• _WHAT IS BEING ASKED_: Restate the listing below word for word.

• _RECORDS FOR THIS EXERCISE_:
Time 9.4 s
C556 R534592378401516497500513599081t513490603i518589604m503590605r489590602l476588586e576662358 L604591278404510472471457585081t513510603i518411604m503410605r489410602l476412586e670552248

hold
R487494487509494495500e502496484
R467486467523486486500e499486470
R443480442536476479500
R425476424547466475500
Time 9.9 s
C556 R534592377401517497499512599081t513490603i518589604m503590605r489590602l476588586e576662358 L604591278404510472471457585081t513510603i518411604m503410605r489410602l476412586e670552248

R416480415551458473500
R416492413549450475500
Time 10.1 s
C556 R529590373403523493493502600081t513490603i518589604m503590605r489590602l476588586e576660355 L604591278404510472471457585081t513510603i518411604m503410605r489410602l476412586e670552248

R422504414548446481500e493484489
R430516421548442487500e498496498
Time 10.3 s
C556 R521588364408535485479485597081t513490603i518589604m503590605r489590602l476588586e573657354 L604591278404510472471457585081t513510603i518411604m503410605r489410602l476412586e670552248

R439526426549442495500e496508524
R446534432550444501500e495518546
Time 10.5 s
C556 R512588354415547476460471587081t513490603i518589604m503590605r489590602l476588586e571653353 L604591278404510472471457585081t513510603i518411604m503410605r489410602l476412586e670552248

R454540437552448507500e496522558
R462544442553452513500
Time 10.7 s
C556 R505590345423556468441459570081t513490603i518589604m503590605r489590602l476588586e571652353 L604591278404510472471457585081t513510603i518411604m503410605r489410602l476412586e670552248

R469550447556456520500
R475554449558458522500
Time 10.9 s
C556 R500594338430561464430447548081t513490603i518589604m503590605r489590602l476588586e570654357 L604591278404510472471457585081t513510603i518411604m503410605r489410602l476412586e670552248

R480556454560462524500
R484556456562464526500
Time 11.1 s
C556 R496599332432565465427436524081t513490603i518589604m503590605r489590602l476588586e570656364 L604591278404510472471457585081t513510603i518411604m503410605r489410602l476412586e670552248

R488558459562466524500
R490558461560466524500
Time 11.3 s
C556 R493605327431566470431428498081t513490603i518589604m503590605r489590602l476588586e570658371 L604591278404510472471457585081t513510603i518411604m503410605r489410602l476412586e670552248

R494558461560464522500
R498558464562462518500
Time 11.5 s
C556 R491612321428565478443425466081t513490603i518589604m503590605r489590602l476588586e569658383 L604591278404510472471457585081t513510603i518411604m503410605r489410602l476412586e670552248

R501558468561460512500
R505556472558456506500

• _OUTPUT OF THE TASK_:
Time 9.4 s
C556 R534592378401516497500513599081t513490603i518589604m503590605r489590602l476588586e576662358 L604591278404510472471457585081t513510603i518411604m503410605r489410602l476412586e670552248

hold
R487494487509494495500e502496484
R467486467523486486500e499486470
R443480442536476479500
R425476424547466475500
Time 9.9 s
C556 R534592377401517497499512599081t513490603i518589604m503590605r489590602l476588586e576662358 L604591278404510472471457585081t513510603i518411604m503410605r489410602l476412586e670552248

R416480415551458473500
R416492413549450475500
Time 10.1 s
C556 R529590373403523493493502600081t513490603i518589604m503590605r489590602l476588586e576660355 L604591278404510472471457585081t513510603i518411604m503410605r489410602l476412586e670552248

R422504414548446481500e493484489
R430516421548442487500e498496498
Time 10.3 s
C556 R521588364408535485479485597081t513490603i518589604m503590605r489590602l476588586e573657354 L604591278404510472471457585081t513510603i518411604m503410605r489410602l476412586e670552248

R439526426549442495500e496508524
R446534432550444501500e495518546
Time 10.5 s
C556 R512588354415547476460471587081t513490603i518589604m503590605r489590602l476588586e571653353 L604591278404510472471457585081t513510603i518411604m503410605r489410602l476412586e670552248

R454540437552448507500e496522558
R462544442553452513500
Time 10.7 s
C556 R505590345423556468441459570081t513490603i518589604m503590605r489590602l476588586e571652353 L604591278404510472471457585081t513510603i518411604m503410605r489410602l476412586e670552248

R469550447556456520500
R475554449558458522500
Time 10.9 s
C556 R500594338430561464430447548081t513490603i518589604m503590605r489590602l476588586e570654357 L604591278404510472471457585081t513510603i518411604m503410605r489410602l476412586e670552248

R480556454560462524500
R484556456562464526500
Time 11.1 s
C556 R496599332432565465427436524081t513490603i518589604m503590605r489590602l476588586e570656364 L604591278404510472471457585081t513510603i518411604m503410605r489410602l476412586e670552248

R488558459562466524500
R490558461560466524500
Time 11.3 s
C556 R493605327431566470431428498081t513490603i518589604m503590605r489590602l476588586e570658371 L604591278404510472471457585081t513510603i518411604m503410605r489410602l476412586e670552248

R494558461560464522500
R498558464562462518500
Time 11.5 s
C556 R491612321428565478443425466081t513490603i518589604m503590605r489590602l476588586e569658383 L604591278404510472471457585081t513510603i518411604m503410605r489410602l476412586e670552248

R501558468561460512500
R505556472558456506500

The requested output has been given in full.